ロトは眩く身体を輝かせ、その風圧を辺り一面に撒き散らせていく。
「お?怒りで真の能力を出したようだな」
「ふざけるな!バース。本来なら、おまえをぶっ潰すところだが、アルマさんにしっぺ返し食らうから、仕方なく、無しにしといてやるっ!」
──パッキャラマオ様!この隙に四位一体の技をぶっ噛ましましょう。
──ロイッ!おぬしまで、何をあいつらに感化されてる!?
──レイ、管楽器の全ての音が出ないから、代わりに口ずさんでくれる?
──ライ姉さん、私の音程を冷やかすつもりでしょう!
「うるさいっ!」と、ロトは激怒して、掌に自身の全ての“力”を集中させ、焦点をブラッド一行に合わせていく。
カラバボールッ!
ロイフープッ!
ライロープッ!
レイクラブッ!
一行もまた、掌に赤と黒の色を重ねていき、レイの途切れる音程に合わせて、乱舞を始める。
ロトスマーシュッ!!!!
ロトは掌の“銀の光”を舞い上がらせ、右手に象らせる杓文字型の“力”で砲弾させる。
サガンクロスアタークッ!!
「空耳か?」
「いや、実際の歴史の地理に、そんな名称のライフラインが、存在していた」
「分かりやすく言えば、高速道路の分岐点の愛称です!」
バースとアルマ。
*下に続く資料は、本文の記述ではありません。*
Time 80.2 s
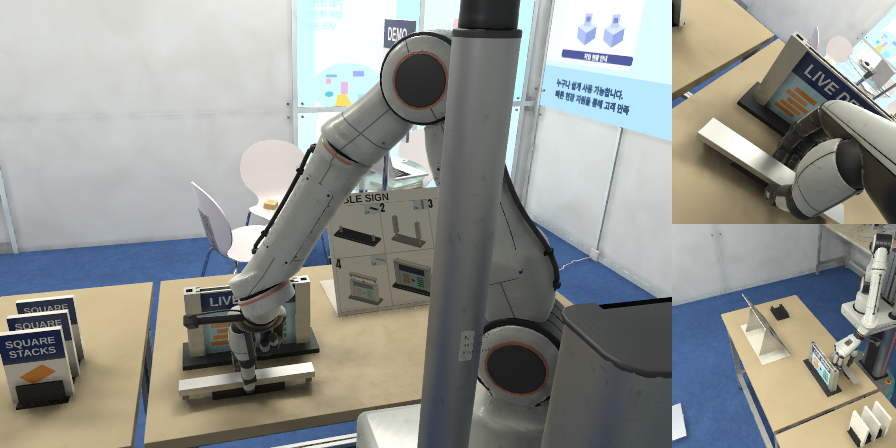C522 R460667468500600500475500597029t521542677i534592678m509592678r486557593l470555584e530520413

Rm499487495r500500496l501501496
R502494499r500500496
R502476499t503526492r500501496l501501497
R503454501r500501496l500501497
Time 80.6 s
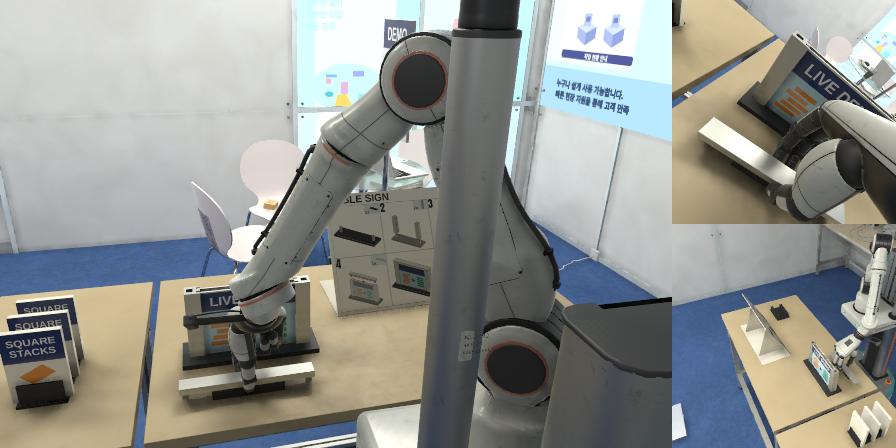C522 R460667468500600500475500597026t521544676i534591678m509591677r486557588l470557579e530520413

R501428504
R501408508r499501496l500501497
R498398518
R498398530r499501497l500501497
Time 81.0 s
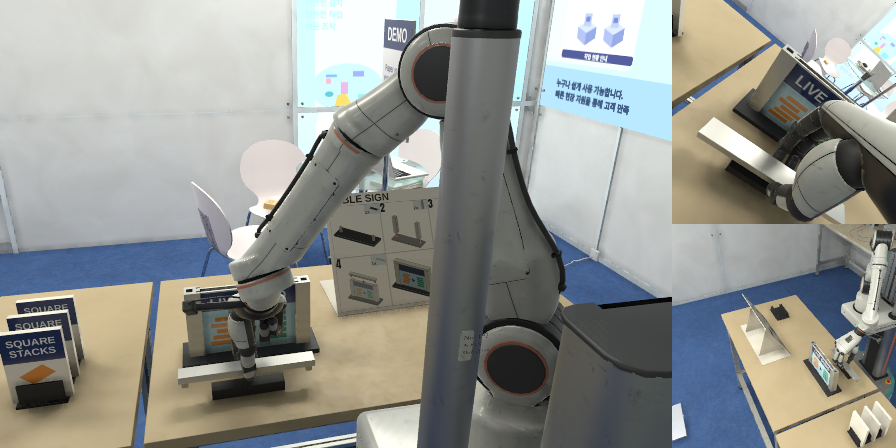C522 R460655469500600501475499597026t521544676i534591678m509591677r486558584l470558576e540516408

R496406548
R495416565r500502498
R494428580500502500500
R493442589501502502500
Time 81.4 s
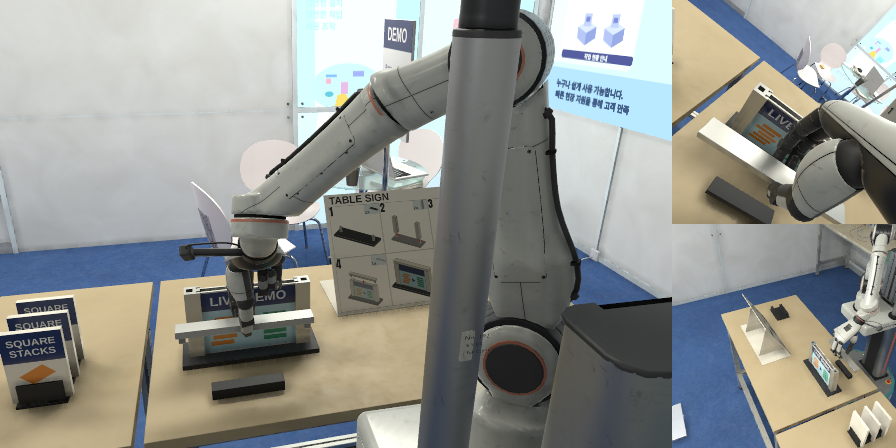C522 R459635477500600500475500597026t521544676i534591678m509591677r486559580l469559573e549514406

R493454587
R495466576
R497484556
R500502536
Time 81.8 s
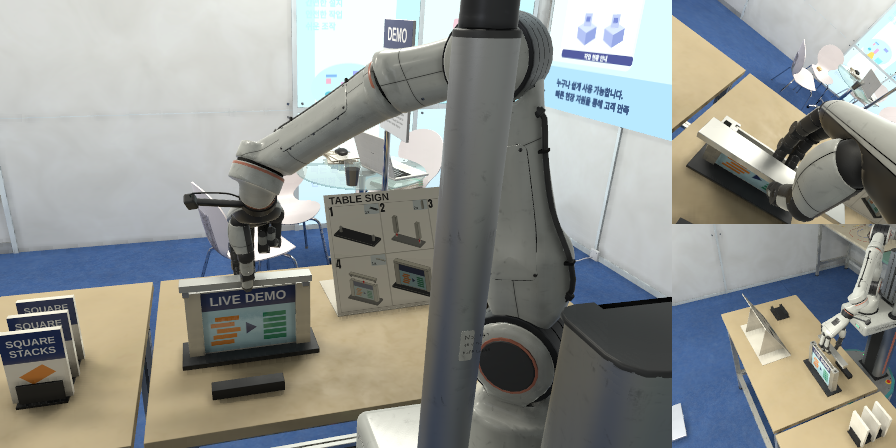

そして、タクトは双方の激突の色に目を眩ませながら、そう、呟いていた。
閃光と轟音。更に地響きが唸り、空間が、ぱっ、と、白色に染まり上がる……。
★○★○★○★○★○★○
「度重なるご無礼を、おわび申し上げます」
カラバッジオと三姉妹。ロトの前で膝を着け、深く、頭を下げていた。
「時の墓場から〈増悪な思念〉のみを掘り起こされ【団体】に利用されていた。それでも……」
「残念ながら、ロト。貴方の記憶は在りません」
「そうか」と、ロトは溜息を吹かせ、カラバッジオの腕を掴み、ゆっくりと立ち上がらせていった。
「あなた達の眠りを起こした。その、実体を必ず、突き止めて見ます!」
「タクトでしたね?此れは私の勘ですが、貴方もまた、ロトと同じく、時と世界に翻弄される宿命をお持ちの様子です」
カラバッジオの言葉に、誰もが息を呑む。
「その意味、よく、判りません」
「今はそうでも、その現実を目の前にしてしまう。でも、恐れる必要はありません」
──カラバ様、そろそろ……。
──もう少し、止まる時間が欲しかったけど、仕方ないわね?
──名残惜しみは無用です。私達は、やっと、旅立つ事が出来るのですから。
「何処にだ?」と、アルマは訊く。
光が溢れる世界……。そう、アルマ。貴女が素敵な相手と巡り会えた───。
────。
「ロト。あいつの声、よく、聞き取れなかった」
「悪い、俺、考え事していた」
バースとロトは、お互いの顔を正面にさせ、笑みを湛え合う。
バースさん、あんなところに扉があります。
前進あるのみか……。どれ、さっさと行くぞ。
順応し過ぎだな?
簡単に言えば、馬鹿なのだ。特にバースは、な!
アルマ、ロトに要らんこと吹き込むなよ。
「開けますよ」と、タクトは赤と黒の色を瞬かせる鍵を〈扉〉の鍵穴に差し込むと、其れは淡雪のように溶けて……緑と水の薫りを含ませる光が、鼻をひくつかせていった。
……今のうちに謝ります。ロトくんにとんでもない事を喋らせてしまいました。カラバッジオさんも尽く、呼ばれかたを弄くられて、気の毒です。